Dear Arko,
An average B-factor of 25 does not exclude that certain atoms have
B-factors of 150 or more, as long as this is compensated by atoms with a
low B-factor (say 5-10). If you select in coot <Measures> - <residue
info> and then click on a residue, you will get a listing of the
occupancies and temperature factors of the individual atoms in the
residue. This should give you a handle on how to interpret the temp
factor variance plot.
Best,
Herman
________________________________
From: CCP4 bulletin board [mailto:[email protected]] On
Behalf Of Arka Chakraborty
Sent: Sunday, April 22, 2012 9:18 AM
To: [email protected]
Subject: Re: [ccp4bb] high temp factor in coot!
Hi Dr. Bernhard,
I was actually confused because the baverage program in ccp4
gave average bfactor of 25.0 for the residue but coot is showing 150!

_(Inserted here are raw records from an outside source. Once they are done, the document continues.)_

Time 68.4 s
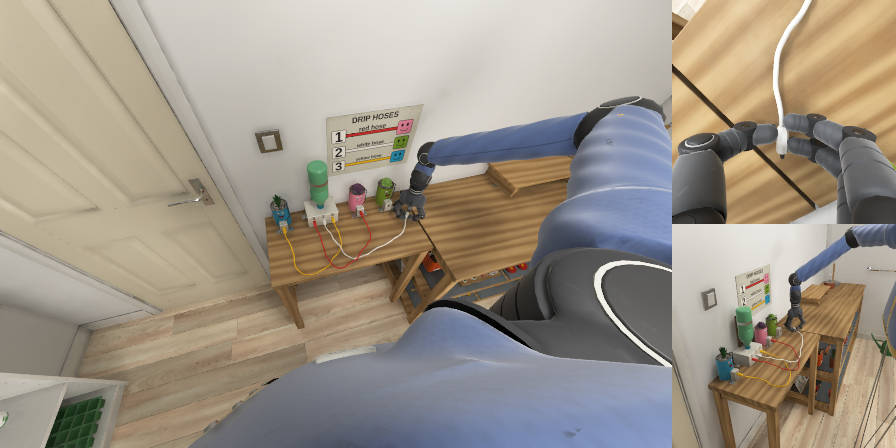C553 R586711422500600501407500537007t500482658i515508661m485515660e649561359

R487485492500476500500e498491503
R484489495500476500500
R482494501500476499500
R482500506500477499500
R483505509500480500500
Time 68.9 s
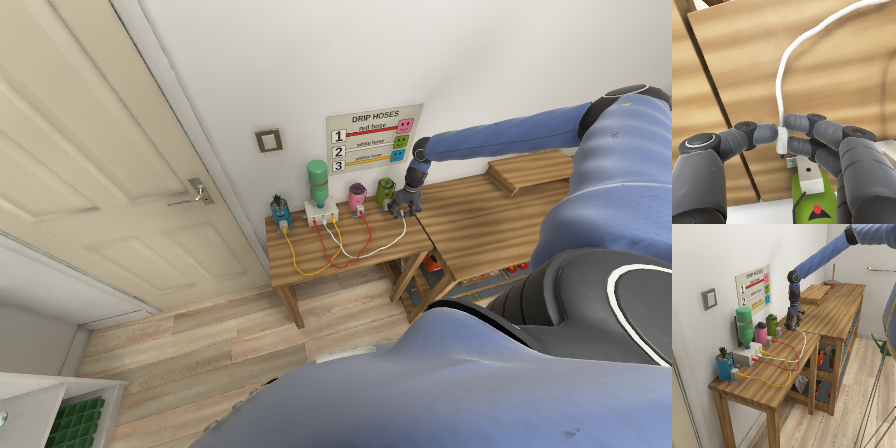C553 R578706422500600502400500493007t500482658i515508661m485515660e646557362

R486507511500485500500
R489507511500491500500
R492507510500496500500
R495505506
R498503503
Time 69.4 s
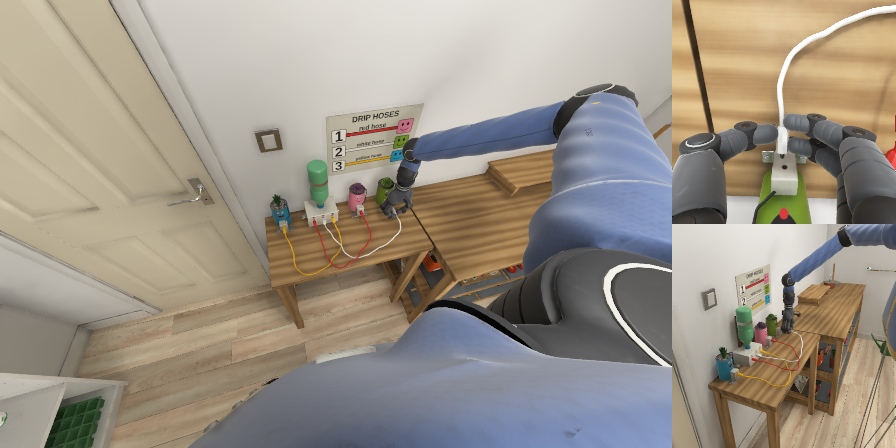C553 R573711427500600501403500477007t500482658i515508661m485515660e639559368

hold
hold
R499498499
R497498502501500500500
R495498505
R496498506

Also its a high resolution structure(res 1.6 ang) and the density after
refinement is lovely and does not indicate any disorder. So I was
wandering if I am interpreting the temp factor variance plot in coot in
a wrong way!
Regards
ARKO
On Sat, Apr 21, 2012 at 11:58 PM, Bernhard Rupp
<[email protected]> wrote:
Don't worry. High B-factor just means that the
probability of the atoms being at the specified coordinate position is
low, for whatever reason.
In most cases this is completely normal and often
indicative of solvent exposed surface residues, and a look at the
electron density will
show whether this uncertainty is due to absence of
electron density or a result of poor modeling. Remember that cranking up
the B-factor is the
'emergency exit' for the refinement program if an atom
is located at an incorrect coordinate position from which it cannot be
expelled (due to
stereochemical restraints).
BR
From: CCP4 bulletin board [mailto:[email protected]]
On Behalf Of Arka Chakraborty
Sent: Saturday, April 21, 2012 11:14 AM
To: [email protected]
Subject: [ccp4bb] high temp factor in coot!
Hi all,
I have solved the structure of a decamer dna
oligonucleotide. Analysis in CCP4 using baverage shows acceptable(<30)
avg b factors for all the residues. However temperature factor variance
analysis option in coot gives a figure of 150 for one of the residues
with a huge red bar. I would like to ask how should this be interpreted?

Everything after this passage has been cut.